Katholische Karrieren

■ Hollands Premier und Außenminister wollen zu EG und Nato

Die Präsidentschaft in der EG wechselt jedes halbe Jahr. Das nächste Semester wird von Den Haag aus koordiniert. Es verspricht eine besonders wichtige Periode in der Geschichte der EG zu werden: Sozusagen als Krönung der niederländischen Präsidentschaftszeit sollen die beiden Regierungskonferenzen Ende des Jahres abgeschlossen werden, die letzten Dezember eingesetzt wurden, um aus der EG eine Wirtschafts- und Währungsunion einschließlich politischer Union zu machen. Ob es wirklich zur Unterzeichnung der Verträge kommen wird, ist jedoch noch offen. Daß ausgerechnet in dieser Phase die Holländer die Rolle der Vermittler übernehmen, ist allerdings kein gutes Omen. Schließlich vertreten sie in den beiden zentralen Fragen die extremsten Positionen. Was die Verteidigung angeht, sind sie stramme Atlantiker — schlimmer noch als die Briten. Diese vehemente US-Hörigkeit mag überraschen, doch die niederländische Außenpolitik basiert weniger auf strategischen Konzepten als auf moralischen Vorstellungen — und den persönlichen Ambitionen ihres Premierministers Lubbers und des Außenministers van den Boek.
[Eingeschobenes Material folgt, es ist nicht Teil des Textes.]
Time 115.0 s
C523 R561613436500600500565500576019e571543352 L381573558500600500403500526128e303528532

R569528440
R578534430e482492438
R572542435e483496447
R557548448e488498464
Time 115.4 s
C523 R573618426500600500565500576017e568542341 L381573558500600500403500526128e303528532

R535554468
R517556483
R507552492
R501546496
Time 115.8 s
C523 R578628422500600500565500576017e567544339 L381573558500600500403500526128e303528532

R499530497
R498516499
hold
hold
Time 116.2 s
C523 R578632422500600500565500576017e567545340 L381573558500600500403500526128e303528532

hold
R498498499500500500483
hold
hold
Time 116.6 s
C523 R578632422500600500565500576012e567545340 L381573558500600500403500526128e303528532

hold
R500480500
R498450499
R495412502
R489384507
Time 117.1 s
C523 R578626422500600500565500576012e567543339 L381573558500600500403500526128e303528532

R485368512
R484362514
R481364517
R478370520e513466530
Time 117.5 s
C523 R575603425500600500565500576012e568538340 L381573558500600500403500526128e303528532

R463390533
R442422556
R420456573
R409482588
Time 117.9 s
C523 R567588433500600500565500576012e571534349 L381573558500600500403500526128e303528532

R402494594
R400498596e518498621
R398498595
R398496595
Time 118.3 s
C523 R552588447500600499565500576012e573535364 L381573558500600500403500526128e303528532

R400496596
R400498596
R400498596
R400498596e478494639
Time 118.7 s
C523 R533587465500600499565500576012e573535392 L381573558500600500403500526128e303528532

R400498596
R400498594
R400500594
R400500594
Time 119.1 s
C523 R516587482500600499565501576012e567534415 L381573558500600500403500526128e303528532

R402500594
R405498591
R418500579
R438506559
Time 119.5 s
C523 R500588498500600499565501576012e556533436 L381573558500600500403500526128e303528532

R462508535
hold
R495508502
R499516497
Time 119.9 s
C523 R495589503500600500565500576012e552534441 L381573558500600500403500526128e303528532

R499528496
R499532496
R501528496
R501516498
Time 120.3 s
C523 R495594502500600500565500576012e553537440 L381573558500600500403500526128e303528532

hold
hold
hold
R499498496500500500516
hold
Letzterer blockierte deswegen eine Entscheidung der WEU-Außenminister, die dem Europäischen Rat, wie die EG-Regierungschefs ihre halbjährlichen Gipfeltreffen nennen, gestattet hätte, die Richtlinien der WEU-Politik vorzugeben. Selbst die Briten waren bereit, diesen Kompromiß mitzutragen. Doch van den Boek blieb stur: Der Katholik möchte angeblich Wörner als Nato- Generalsekretär beerben. Aus ähnlichen Gründen widersetzt er sich auch Plänen, dem Europäischen Rat mehr Entscheidungsbefugnisse im Bereich der Außenpolitik einzuräumen. Denn dadurch würden Lubbers Mittel in die Hand gegeben, so van den Boeks Befürchtung, in seine Außenpolitik hineinzuregieren. Schließlich hat auch der katholische Premier ehrgeizige Pläne: Er möchte Delors' Nachfolger als Präsident der EG-Kommission werden. Deshalb setzt er sich für dessen Idee einer politischen Union ein. Da er aber zur Verwirklichung seiner Ambitionen das Ja seiner Kollegen — auch des britischen Premiers — braucht, heißt es vorsichtig taktieren. Keine guten Aussichten für die politische Union, die jetzt klare Vorgaben bräuchte. Edward Mortimer

Der Autor ist Redakteur der britischen Tageszeitung 'Financial Times‘.